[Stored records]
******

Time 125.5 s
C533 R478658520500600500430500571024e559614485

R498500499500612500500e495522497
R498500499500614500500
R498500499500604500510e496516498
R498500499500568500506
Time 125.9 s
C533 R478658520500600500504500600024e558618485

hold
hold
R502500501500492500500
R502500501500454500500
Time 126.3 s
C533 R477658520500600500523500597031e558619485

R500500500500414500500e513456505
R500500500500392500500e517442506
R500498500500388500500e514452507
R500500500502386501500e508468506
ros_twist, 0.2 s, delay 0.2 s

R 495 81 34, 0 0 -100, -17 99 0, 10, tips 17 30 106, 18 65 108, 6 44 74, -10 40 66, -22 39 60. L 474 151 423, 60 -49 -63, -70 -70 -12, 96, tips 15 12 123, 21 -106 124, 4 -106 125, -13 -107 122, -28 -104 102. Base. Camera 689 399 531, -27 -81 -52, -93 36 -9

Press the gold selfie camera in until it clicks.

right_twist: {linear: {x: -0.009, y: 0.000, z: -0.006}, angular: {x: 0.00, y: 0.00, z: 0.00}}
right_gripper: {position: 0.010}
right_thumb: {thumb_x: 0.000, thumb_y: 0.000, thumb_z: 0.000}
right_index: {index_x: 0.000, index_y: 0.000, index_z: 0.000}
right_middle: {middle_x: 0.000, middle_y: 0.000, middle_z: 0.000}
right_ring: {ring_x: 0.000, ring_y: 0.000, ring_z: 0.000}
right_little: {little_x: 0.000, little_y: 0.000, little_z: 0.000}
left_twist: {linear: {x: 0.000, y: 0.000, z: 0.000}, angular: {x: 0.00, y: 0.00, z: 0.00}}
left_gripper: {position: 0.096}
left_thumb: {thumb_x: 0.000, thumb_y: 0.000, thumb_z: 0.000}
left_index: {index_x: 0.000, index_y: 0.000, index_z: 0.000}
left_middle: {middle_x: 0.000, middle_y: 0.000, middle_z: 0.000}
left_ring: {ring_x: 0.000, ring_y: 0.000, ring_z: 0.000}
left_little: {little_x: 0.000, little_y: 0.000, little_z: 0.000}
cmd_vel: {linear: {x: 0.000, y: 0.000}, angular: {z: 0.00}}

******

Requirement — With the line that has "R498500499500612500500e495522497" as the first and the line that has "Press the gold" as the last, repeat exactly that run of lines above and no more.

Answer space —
R498500499500612500500e495522497
R498500499500614500500
R498500499500604500510e496516498
R498500499500568500506
Time 125.9 s
C533 R478658520500600500504500600024e558618485

hold
hold
R502500501500492500500
R502500501500454500500
Time 126.3 s
C533 R477658520500600500523500597031e558619485

R500500500500414500500e513456505
R500500500500392500500e517442506
R500498500500388500500e514452507
R500500500502386501500e508468506
ros_twist, 0.2 s, delay 0.2 s

R 495 81 34, 0 0 -100, -17 99 0, 10, tips 17 30 106, 18 65 108, 6 44 74, -10 40 66, -22 39 60. L 474 151 423, 60 -49 -63, -70 -70 -12, 96, tips 15 12 123, 21 -106 124, 4 -106 125, -13 -107 122, -28 -104 102. Base. Camera 689 399 531, -27 -81 -52, -93 36 -9

Press the gold selfie camera in until it clicks.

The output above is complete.